It’s a season that feels confusing in its conflict. On the one hand, culture is pushing us to speed up, to do more, consume more. Students return to school and another season of TV programs start, a time of new beginnings. It’s a season of multiple holidays and all the demands on our resources, energy and time that come with it. This year, there are elections too. And yet, there is nature calling us to slow down, showing us that there is wisdom and necessity in fallowness, in rest. It reminds us that we all will bloom and eventually die, it’s simply the nature of things.

As the wise Pema Chödrön reminds us, “We think that the point is to pass the test or overcome the problem, but the truth is that things don’t really get solved. They come together and they fall apart. Then they come together again and fall apart again. It’s just like that. The healing comes from letting there be room for all of this to happen: room for grief, for relief, for misery, for joy.”

Day Three: NaBloPoMo

A friend messaged me a quote today, saying it made her think of me – “Reading is like breathing in, and writing is like breathing out.” I looked it up, and it’s a quote from Pam Allyn, an author and American literacy expert.

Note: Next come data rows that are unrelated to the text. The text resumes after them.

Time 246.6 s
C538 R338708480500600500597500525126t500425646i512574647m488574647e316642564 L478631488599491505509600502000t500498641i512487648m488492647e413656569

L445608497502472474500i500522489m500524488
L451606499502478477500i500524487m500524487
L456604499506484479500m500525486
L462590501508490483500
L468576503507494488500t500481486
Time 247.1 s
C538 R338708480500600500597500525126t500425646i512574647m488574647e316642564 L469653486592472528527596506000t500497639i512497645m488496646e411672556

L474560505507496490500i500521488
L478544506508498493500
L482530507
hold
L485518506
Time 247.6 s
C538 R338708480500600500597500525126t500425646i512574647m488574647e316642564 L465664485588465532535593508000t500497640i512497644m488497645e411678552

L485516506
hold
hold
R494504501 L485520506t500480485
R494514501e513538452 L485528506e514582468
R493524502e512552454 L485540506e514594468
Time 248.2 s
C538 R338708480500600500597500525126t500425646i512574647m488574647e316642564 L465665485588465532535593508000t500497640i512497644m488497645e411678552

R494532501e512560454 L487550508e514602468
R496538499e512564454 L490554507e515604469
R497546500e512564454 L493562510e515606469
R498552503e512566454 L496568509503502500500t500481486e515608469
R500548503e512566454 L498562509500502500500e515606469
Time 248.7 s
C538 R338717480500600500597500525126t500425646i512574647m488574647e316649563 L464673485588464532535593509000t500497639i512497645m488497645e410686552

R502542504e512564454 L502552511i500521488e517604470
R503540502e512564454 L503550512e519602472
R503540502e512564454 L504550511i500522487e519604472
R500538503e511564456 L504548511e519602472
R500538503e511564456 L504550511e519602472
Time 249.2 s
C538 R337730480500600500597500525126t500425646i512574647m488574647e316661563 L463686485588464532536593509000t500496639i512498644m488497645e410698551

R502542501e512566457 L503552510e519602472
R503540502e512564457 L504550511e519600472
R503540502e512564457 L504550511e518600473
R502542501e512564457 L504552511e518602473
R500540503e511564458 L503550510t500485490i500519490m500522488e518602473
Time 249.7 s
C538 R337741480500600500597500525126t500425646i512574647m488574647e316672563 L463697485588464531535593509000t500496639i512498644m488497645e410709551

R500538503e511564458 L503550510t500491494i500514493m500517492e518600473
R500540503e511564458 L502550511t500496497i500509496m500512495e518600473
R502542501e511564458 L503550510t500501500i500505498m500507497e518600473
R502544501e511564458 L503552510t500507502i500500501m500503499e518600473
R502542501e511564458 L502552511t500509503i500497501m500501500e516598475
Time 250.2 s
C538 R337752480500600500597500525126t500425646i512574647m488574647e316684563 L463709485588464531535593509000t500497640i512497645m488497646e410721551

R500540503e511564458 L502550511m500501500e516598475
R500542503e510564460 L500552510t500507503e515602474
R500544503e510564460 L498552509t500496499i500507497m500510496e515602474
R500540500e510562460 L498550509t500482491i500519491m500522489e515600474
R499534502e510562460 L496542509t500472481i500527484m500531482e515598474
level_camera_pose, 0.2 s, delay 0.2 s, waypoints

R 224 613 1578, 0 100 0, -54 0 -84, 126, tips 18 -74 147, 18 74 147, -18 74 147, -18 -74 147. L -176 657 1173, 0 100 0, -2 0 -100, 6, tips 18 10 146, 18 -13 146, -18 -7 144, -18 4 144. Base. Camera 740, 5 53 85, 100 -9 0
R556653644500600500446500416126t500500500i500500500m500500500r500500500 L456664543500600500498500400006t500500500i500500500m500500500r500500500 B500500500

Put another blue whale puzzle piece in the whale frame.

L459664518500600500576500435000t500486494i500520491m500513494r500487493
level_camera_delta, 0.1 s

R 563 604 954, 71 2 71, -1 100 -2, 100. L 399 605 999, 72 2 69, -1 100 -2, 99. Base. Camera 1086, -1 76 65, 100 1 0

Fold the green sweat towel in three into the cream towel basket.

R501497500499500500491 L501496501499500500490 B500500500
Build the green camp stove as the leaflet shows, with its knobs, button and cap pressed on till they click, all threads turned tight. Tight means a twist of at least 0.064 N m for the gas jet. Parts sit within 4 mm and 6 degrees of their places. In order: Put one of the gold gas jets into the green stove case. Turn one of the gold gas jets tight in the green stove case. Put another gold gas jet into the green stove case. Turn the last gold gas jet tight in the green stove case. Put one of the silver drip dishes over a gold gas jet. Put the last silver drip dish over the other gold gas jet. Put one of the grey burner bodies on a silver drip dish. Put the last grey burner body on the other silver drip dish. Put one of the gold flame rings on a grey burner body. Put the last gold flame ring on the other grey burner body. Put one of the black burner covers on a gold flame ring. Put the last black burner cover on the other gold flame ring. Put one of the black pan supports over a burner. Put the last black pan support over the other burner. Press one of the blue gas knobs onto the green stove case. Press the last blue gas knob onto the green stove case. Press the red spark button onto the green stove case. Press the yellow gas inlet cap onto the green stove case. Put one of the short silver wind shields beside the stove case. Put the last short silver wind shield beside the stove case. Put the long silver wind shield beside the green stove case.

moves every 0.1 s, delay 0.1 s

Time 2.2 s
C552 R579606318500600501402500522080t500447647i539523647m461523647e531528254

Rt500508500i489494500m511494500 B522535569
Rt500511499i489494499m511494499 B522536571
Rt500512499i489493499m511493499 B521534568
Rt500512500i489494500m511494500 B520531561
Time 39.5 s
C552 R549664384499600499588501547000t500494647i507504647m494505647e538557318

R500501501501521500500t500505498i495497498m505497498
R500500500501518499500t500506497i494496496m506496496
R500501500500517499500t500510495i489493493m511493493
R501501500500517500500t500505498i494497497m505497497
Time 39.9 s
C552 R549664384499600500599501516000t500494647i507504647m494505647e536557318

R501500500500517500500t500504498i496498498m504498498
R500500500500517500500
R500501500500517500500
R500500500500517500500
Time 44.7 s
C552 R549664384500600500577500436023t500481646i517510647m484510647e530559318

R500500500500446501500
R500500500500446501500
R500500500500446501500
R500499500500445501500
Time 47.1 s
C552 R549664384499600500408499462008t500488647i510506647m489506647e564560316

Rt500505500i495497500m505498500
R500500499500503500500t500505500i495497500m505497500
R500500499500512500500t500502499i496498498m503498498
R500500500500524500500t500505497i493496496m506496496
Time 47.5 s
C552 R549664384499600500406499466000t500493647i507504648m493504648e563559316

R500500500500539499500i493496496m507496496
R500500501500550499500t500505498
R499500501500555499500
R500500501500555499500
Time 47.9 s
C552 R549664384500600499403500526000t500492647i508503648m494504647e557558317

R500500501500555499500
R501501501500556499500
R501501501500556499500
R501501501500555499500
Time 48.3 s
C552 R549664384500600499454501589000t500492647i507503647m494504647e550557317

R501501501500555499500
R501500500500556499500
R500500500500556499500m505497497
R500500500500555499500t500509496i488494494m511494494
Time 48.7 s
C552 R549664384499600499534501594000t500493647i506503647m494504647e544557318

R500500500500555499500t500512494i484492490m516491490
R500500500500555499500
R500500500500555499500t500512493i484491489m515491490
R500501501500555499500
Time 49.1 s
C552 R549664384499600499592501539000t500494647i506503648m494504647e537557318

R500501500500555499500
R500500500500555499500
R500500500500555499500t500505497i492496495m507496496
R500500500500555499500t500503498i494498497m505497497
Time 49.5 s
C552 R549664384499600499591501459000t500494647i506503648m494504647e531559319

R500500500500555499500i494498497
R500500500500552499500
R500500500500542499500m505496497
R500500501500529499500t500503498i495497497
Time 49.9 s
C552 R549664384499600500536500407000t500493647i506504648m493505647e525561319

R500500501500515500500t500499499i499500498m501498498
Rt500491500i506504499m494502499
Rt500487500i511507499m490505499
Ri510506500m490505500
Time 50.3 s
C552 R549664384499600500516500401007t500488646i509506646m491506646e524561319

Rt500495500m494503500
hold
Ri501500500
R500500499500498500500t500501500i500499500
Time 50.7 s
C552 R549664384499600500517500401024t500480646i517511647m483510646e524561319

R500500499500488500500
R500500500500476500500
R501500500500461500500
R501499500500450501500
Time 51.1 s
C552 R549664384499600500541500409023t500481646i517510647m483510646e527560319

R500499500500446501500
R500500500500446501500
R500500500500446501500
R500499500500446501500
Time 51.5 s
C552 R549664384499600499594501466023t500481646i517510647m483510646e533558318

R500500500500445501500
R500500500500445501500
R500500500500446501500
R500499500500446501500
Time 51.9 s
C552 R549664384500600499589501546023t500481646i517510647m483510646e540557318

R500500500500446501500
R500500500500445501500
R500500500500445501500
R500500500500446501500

In both yoga and meditation, breath awareness is at the heart of the practice. In meditation (at least the kind I practice), you place your attention on your breath and your intention is to rest it there. In yoga, you are often moving with your breath – such as reaching,  extending on an inhale and settling into stillness on an exhale – and even when you aren’t, you maintain an awareness of it, stay with your breath and thus in your body, in the moment. In both practices, breath is seen as essential, energy not just air, as something that can cultivate both stillness and action, presence.

The breath is always there, as long as we are, and we can always come back to it, always return, always stay with it. Our breath is constant. I love how this quote finds the breath in these other practices that are also so important to me.